Managing AI Risks: Going Beyond the Usual

The memo acknowledges that AI brings unique risks, requiring steps beyond typical IT procurement.

  • Knowing What You're Buying: It seems obvious, but agencies need to be clear if they're even buying AI!

    • The memo provides guidance on what constitutes an "AI system" versus common commercial products where AI is just a small part.

    • Officials should list key AI features in solicitations, ask vendors to identify any AI used in their proposed solutions, and train staff to understand these aspects.

    • SAOPs and privacy programs MUST be involved EARLY in the process, ensuring privacy is baked in, not an afterthought.
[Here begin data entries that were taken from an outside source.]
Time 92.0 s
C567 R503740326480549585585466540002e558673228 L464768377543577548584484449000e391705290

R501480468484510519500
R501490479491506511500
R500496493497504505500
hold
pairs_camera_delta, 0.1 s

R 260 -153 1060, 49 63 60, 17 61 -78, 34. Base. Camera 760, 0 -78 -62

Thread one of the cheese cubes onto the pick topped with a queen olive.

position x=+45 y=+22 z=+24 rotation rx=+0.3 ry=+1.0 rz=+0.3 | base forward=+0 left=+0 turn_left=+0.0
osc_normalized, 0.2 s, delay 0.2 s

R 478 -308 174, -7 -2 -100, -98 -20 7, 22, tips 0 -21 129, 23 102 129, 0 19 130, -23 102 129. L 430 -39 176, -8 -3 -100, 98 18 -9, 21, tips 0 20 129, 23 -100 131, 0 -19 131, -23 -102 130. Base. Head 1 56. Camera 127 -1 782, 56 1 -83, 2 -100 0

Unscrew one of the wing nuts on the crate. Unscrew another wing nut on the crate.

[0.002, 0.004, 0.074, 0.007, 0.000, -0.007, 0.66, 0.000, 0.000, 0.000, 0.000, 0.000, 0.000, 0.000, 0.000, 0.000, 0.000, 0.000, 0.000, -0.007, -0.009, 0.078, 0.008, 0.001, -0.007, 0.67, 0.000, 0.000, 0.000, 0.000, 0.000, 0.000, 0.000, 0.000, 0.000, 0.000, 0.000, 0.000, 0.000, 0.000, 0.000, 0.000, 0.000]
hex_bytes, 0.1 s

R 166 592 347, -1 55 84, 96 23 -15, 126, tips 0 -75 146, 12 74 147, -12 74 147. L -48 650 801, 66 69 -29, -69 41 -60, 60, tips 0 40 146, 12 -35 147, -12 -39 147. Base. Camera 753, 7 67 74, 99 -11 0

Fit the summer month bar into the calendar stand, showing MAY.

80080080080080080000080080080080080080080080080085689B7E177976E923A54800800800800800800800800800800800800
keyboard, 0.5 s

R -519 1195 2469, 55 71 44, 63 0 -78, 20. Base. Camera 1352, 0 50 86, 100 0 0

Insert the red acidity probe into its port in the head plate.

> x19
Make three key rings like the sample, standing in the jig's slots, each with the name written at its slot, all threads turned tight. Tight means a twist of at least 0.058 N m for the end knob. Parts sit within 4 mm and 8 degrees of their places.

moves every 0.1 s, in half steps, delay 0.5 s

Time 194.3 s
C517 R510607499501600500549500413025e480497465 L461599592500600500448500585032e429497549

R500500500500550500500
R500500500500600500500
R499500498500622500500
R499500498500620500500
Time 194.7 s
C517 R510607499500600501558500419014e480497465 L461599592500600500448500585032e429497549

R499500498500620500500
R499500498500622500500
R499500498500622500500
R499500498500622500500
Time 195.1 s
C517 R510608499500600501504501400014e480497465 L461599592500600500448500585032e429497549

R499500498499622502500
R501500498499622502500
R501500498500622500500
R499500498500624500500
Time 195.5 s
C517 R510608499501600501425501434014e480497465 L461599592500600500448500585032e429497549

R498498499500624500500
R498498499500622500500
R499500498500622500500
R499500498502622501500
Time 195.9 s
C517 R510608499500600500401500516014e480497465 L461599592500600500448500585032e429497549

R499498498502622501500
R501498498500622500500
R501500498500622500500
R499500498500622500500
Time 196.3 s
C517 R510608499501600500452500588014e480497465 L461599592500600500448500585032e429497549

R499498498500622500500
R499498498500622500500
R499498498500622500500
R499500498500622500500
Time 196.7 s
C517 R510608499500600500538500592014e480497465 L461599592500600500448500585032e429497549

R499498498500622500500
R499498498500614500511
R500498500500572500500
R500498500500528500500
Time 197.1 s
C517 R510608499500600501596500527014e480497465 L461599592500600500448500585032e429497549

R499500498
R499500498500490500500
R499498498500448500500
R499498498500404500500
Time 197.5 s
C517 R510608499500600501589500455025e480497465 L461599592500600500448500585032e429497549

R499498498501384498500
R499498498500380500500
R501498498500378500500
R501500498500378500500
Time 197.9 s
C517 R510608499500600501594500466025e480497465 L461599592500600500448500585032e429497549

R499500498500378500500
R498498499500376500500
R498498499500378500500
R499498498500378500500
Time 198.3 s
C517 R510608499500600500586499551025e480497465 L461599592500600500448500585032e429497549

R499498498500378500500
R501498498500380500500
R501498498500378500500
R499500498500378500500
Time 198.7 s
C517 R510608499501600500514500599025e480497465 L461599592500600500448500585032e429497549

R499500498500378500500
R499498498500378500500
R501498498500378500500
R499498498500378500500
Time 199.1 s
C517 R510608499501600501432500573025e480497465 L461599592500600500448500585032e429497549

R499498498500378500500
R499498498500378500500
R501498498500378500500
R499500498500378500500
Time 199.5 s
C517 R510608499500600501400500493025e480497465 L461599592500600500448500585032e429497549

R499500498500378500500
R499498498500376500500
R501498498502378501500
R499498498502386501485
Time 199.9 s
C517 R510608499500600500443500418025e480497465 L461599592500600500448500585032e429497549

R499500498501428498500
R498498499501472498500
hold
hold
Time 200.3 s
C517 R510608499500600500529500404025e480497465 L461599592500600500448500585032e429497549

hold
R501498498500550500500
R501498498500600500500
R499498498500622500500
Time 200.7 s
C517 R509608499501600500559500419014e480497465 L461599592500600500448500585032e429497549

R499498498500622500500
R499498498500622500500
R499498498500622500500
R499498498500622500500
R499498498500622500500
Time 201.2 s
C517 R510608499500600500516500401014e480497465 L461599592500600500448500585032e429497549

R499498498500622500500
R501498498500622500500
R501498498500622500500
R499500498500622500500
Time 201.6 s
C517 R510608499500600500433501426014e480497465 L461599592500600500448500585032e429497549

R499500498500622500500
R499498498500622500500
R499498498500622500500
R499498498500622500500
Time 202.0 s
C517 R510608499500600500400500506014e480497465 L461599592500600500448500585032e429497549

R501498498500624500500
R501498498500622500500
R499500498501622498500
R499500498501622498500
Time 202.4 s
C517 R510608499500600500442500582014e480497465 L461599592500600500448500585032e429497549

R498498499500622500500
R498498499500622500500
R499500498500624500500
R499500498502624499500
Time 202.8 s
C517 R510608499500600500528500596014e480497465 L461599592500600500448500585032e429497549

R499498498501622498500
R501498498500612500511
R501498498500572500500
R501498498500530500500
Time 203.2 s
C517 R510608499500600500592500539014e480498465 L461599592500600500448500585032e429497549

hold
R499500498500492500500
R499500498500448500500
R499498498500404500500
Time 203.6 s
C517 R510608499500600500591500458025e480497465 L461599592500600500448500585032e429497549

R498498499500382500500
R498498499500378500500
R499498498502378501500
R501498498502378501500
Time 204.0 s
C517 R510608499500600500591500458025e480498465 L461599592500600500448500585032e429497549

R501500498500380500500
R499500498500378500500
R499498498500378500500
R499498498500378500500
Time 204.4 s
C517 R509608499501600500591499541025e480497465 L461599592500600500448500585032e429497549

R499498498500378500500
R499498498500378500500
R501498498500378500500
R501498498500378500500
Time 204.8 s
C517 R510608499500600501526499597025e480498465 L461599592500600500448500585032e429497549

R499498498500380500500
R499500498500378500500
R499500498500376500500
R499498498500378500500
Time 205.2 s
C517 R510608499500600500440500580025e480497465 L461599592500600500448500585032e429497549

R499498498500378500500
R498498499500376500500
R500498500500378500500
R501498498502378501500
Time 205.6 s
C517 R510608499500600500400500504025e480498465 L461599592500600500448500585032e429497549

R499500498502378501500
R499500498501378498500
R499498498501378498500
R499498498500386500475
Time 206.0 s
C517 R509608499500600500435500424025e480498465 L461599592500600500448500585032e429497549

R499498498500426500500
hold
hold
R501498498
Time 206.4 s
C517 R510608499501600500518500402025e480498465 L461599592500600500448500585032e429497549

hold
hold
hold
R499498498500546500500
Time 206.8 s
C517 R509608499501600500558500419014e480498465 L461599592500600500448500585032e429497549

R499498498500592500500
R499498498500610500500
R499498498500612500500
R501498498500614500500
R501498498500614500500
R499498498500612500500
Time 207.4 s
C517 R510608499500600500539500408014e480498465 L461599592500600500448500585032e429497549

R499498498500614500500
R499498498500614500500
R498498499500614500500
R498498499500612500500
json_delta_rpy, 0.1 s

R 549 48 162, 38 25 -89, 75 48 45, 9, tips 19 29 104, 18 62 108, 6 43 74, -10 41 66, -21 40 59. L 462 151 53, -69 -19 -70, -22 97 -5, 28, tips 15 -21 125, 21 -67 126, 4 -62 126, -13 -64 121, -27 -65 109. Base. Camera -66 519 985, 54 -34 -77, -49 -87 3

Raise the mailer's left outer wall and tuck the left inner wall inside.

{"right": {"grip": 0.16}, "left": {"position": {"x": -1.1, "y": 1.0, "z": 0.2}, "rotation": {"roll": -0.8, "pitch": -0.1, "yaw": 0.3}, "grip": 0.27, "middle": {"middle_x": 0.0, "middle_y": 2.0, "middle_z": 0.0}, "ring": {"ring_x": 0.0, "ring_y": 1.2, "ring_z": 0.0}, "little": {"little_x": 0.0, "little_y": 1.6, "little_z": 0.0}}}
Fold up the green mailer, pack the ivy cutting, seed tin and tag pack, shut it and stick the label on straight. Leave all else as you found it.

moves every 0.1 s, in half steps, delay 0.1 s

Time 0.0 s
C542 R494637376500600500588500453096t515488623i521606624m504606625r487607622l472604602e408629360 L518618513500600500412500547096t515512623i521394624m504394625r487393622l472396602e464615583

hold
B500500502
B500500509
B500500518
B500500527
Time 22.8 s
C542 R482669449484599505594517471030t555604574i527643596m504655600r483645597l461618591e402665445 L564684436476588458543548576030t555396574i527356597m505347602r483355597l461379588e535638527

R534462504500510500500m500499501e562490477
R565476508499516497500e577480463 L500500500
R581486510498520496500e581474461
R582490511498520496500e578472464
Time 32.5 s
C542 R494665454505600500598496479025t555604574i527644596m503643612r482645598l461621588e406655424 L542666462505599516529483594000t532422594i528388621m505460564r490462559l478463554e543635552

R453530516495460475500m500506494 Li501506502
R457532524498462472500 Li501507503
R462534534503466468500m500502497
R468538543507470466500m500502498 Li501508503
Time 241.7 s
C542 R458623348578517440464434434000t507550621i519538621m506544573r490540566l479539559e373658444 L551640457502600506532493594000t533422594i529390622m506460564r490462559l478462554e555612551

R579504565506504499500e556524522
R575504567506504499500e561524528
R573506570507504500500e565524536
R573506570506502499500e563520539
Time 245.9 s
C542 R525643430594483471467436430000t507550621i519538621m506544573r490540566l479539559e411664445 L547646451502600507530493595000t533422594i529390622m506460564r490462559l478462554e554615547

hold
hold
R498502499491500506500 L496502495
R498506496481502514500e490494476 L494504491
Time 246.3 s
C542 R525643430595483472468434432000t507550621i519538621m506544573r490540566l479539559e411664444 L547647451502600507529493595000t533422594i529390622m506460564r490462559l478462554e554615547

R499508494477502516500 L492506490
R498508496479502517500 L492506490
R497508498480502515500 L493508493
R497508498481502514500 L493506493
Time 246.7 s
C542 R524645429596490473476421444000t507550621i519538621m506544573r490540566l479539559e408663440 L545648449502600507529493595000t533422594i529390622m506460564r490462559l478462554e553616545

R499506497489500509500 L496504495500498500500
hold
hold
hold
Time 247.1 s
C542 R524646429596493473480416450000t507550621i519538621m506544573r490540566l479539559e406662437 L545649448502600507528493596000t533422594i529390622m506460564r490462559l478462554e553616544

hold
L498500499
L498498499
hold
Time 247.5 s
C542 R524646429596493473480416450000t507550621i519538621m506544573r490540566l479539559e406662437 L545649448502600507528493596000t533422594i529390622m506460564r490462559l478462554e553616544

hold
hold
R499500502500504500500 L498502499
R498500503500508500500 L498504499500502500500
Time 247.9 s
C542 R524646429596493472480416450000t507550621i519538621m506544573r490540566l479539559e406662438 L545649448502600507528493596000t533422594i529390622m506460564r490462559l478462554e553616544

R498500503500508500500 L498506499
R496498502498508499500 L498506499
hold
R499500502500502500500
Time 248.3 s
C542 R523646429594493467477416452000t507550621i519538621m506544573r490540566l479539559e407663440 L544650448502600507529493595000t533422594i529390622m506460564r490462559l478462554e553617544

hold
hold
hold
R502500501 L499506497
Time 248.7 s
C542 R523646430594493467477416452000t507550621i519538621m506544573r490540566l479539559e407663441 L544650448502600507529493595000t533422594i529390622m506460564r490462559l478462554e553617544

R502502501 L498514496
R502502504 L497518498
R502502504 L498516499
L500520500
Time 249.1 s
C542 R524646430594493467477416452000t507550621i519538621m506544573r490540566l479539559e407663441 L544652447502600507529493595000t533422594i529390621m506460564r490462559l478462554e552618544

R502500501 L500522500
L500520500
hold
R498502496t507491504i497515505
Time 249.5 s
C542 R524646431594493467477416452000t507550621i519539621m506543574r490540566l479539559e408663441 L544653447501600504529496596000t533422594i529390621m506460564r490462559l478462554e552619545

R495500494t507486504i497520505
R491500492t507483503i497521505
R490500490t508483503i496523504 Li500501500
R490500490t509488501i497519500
  • Rights and Safety First: For AI that could impact people's rights or safety, the bar is higher.

    • By November 1, 2024, agencies must identify ALL existing contracts where AI use falls under this category.

    • By December 1, 2024, these contracts MUST be compliant with OMB M-24-10, including additional requirements outlined in Sections 4(d), 4(e), and 4(f)(ii) of M-24-18.

    • From December 1, 2024 onward, this compliance is mandatory for ALL new contracts in this category.

Performance and Risk: Baking It In From the Start

The memo pushes for a more hands-on approach to ensure AI works as intended and risks are controlled.

  • Performance-Based Acquisition: Forget just buying a box, agencies need to buy OUTCOMES.

    • Requirements should focus on the desired results, allowing agencies to evaluate whether AI can actually deliver, not just what vendors claim it can do.

    • This ties into ongoing monitoring and performance measurement throughout the contract's life.

  • Privacy and Security: No surprises here, but the memo lays out specific steps.

    • Contracts must include requirements for cybersecurity approvals and data protection that meet existing government-wide standards.

    • Before signing on the dotted line, agencies need detailed documentation on how the AI was trained and how data will be managed. This includes data sources, labeling, access controls, and disclosure of any copyrighted material used in training.

    • This due diligence extends to the vendor's data supply chain, not just their internal practices.

  • Avoiding Vendor Lock-In: Agencies should prioritize interoperability and data portability, ensuring they're not stuck with one vendor forever.

    • Contracts must clearly state what rights the government has over its OWN data, even after it's been used to train an AI model.

    • Agencies should push for open-source development practices where feasible, avoiding proprietary black boxes.

Specific Requirements for Rights and Safety

When AI could impact fundamental rights or public safety, the memo gets even more granular in its instructions.

  • Transparency is Paramount: Agencies must be upfront about using AI in these sensitive areas.

    • Whenever possible, solicitations should explicitly state whether the AI being procured will be used for rights or safety-impacting applications.

    • This allows potential vendors to understand the higher stakes and tailor their bids accordingly.

  • Proof is in the Data: It's not enough to just say an AI is safe or fair; agencies need evidence.

    • Contracts MUST require vendors to provide all documentation and access needed to monitor the AI's impact on rights and safety.

    • This includes details on training data, model design, and any bias mitigation strategies used.

  • Continuous Monitoring and Evaluation: Deploying an AI isn't the finish line; it's just the beginning.

    • Contracts must include provisions for regular monitoring and evaluation of the AI's performance and risks throughout its lifecycle.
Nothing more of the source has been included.